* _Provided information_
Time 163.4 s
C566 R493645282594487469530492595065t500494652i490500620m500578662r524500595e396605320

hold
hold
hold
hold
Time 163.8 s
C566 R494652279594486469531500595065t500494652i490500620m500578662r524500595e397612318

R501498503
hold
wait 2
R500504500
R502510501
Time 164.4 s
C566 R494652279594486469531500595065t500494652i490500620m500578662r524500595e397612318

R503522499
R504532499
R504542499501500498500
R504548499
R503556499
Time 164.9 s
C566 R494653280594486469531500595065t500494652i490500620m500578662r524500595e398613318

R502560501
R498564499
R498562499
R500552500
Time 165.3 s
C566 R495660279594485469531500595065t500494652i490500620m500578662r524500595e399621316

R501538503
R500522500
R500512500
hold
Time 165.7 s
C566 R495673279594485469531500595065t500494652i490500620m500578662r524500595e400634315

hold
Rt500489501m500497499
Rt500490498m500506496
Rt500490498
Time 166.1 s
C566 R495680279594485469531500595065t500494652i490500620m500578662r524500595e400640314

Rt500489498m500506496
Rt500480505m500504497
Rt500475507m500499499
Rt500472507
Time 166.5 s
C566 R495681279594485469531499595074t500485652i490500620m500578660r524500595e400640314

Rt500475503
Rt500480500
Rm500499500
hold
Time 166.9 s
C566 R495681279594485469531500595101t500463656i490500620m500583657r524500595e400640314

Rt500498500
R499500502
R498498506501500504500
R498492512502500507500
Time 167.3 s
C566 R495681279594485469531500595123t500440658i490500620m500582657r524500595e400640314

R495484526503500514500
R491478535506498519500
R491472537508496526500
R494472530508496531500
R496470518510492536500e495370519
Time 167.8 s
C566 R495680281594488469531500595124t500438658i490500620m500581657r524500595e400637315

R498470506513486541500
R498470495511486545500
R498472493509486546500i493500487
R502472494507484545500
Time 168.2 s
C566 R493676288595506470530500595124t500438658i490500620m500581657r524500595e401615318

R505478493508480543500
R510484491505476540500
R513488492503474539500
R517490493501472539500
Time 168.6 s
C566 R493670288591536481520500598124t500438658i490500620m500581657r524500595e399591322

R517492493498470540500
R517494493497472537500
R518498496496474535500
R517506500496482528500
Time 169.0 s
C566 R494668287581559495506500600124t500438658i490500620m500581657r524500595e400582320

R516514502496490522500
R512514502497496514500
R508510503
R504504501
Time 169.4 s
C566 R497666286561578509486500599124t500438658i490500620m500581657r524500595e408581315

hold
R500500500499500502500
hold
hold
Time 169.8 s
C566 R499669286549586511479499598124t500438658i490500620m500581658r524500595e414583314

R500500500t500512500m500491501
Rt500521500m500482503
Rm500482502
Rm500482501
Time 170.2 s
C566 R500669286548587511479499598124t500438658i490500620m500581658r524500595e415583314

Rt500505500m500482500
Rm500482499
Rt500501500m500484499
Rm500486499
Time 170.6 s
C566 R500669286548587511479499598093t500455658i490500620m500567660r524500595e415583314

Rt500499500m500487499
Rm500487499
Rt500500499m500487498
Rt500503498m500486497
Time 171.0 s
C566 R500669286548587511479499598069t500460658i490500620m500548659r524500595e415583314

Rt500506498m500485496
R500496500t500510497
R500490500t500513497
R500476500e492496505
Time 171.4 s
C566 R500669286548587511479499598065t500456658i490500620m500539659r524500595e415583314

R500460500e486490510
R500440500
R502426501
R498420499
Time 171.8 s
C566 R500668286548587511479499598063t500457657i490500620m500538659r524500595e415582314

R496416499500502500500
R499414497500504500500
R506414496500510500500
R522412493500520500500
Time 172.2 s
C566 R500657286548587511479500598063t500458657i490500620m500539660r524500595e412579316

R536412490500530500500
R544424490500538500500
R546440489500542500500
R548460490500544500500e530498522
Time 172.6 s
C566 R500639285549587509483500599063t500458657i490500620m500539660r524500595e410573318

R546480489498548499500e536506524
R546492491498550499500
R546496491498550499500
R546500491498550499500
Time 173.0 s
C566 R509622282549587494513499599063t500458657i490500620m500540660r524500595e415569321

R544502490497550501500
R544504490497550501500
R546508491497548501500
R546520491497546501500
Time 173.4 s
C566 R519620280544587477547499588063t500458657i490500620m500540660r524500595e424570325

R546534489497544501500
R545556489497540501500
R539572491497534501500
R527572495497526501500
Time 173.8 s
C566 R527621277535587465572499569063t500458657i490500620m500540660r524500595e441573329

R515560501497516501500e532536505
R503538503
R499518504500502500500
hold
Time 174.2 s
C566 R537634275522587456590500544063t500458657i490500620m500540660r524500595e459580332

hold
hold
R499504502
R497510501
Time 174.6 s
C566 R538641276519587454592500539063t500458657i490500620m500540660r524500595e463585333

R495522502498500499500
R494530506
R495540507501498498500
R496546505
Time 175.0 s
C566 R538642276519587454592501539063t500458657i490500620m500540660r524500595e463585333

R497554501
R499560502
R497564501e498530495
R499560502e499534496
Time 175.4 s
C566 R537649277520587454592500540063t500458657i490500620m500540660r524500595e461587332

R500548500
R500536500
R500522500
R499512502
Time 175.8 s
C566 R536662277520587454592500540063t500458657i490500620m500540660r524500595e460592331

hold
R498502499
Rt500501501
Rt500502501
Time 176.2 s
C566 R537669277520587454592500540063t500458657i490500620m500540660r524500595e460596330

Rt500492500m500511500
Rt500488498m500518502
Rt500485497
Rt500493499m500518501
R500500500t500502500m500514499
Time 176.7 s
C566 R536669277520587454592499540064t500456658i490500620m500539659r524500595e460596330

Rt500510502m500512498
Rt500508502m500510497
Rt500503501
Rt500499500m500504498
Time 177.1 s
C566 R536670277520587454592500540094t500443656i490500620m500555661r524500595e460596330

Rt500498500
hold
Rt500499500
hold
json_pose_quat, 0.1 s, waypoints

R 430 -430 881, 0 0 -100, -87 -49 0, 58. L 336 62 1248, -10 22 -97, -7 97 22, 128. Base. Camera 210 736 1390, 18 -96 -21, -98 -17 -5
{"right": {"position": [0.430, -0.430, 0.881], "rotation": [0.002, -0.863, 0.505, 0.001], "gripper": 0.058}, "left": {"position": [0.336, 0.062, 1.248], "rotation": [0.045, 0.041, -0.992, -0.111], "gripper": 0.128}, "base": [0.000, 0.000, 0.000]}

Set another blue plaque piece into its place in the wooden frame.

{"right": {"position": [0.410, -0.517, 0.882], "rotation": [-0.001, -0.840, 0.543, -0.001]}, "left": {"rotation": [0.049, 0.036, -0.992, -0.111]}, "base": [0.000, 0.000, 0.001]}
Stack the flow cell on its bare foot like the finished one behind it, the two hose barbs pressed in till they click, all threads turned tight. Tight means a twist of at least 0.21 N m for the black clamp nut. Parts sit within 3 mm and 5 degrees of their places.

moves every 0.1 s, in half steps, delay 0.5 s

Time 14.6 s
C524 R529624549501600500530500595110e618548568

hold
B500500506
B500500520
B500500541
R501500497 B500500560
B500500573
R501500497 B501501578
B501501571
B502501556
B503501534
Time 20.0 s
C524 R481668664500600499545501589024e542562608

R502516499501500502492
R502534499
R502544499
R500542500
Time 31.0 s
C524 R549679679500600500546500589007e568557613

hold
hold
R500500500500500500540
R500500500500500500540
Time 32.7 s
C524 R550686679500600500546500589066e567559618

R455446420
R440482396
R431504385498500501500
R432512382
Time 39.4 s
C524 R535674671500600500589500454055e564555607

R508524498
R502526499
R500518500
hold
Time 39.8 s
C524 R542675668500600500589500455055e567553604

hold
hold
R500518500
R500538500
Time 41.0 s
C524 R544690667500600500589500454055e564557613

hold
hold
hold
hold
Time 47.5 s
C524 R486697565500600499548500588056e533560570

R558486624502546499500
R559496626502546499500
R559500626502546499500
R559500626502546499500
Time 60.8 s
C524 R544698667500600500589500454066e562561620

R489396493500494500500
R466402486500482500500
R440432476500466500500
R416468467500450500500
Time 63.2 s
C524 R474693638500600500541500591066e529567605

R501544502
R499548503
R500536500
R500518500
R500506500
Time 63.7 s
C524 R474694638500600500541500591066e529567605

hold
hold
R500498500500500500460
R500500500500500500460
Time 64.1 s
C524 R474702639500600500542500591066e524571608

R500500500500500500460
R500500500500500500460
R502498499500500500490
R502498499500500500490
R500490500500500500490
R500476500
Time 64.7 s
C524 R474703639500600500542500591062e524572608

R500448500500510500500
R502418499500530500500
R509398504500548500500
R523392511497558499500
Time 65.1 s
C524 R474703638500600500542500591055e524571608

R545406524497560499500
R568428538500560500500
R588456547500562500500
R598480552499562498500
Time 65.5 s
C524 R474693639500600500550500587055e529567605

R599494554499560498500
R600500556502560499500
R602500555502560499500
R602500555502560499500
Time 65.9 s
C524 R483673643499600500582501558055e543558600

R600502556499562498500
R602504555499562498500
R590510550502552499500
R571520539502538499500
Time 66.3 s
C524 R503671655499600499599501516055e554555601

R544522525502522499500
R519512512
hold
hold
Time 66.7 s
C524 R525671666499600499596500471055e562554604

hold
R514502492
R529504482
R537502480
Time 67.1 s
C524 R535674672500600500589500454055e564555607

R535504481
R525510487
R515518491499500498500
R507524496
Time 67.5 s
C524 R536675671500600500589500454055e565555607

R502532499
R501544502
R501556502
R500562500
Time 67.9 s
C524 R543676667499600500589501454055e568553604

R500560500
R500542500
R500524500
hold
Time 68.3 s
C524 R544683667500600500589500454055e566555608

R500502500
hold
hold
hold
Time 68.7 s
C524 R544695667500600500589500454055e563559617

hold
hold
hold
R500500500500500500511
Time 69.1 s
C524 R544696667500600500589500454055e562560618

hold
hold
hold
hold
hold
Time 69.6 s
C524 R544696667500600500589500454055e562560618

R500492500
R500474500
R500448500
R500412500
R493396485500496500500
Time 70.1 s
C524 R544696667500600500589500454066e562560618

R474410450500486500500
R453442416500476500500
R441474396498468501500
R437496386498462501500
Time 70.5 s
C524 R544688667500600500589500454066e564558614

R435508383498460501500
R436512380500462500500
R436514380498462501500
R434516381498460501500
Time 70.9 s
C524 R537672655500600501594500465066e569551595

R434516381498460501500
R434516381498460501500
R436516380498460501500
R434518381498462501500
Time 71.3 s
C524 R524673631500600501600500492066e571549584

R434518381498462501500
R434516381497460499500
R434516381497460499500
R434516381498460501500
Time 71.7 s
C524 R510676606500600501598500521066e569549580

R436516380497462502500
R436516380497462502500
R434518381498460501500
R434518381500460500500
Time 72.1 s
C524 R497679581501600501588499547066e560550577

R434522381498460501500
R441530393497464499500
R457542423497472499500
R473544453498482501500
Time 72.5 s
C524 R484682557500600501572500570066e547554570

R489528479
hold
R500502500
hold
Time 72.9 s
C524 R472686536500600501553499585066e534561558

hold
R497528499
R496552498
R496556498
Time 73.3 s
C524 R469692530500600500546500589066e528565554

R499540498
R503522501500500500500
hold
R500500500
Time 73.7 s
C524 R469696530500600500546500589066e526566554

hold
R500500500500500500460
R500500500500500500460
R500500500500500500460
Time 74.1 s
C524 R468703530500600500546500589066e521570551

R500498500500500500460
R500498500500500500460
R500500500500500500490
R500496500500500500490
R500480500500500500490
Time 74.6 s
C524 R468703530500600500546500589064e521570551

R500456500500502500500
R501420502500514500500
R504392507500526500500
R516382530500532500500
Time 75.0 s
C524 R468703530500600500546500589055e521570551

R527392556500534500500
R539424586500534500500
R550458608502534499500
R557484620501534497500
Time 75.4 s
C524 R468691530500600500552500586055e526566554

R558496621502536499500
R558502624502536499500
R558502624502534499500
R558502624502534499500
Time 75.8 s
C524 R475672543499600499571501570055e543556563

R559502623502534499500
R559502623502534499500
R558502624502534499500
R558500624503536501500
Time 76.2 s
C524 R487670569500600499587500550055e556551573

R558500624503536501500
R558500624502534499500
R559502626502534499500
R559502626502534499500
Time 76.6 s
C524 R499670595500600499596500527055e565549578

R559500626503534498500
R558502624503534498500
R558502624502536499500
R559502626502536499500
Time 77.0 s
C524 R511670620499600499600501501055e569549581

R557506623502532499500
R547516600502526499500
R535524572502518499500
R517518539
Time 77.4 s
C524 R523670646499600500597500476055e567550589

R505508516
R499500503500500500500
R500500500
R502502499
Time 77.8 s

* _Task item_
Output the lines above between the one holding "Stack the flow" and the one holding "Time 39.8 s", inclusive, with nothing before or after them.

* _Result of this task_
Stack the flow cell on its bare foot like the finished one behind it, the two hose barbs pressed in till they click, all threads turned tight. Tight means a twist of at least 0.21 N m for the black clamp nut. Parts sit within 3 mm and 5 degrees of their places.

moves every 0.1 s, in half steps, delay 0.5 s

Time 14.6 s
C524 R529624549501600500530500595110e618548568

hold
B500500506
B500500520
B500500541
R501500497 B500500560
B500500573
R501500497 B501501578
B501501571
B502501556
B503501534
Time 20.0 s
C524 R481668664500600499545501589024e542562608

R502516499501500502492
R502534499
R502544499
R500542500
Time 31.0 s
C524 R549679679500600500546500589007e568557613

hold
hold
R500500500500500500540
R500500500500500500540
Time 32.7 s
C524 R550686679500600500546500589066e567559618

R455446420
R440482396
R431504385498500501500
R432512382
Time 39.4 s
C524 R535674671500600500589500454055e564555607

R508524498
R502526499
R500518500
hold
Time 39.8 s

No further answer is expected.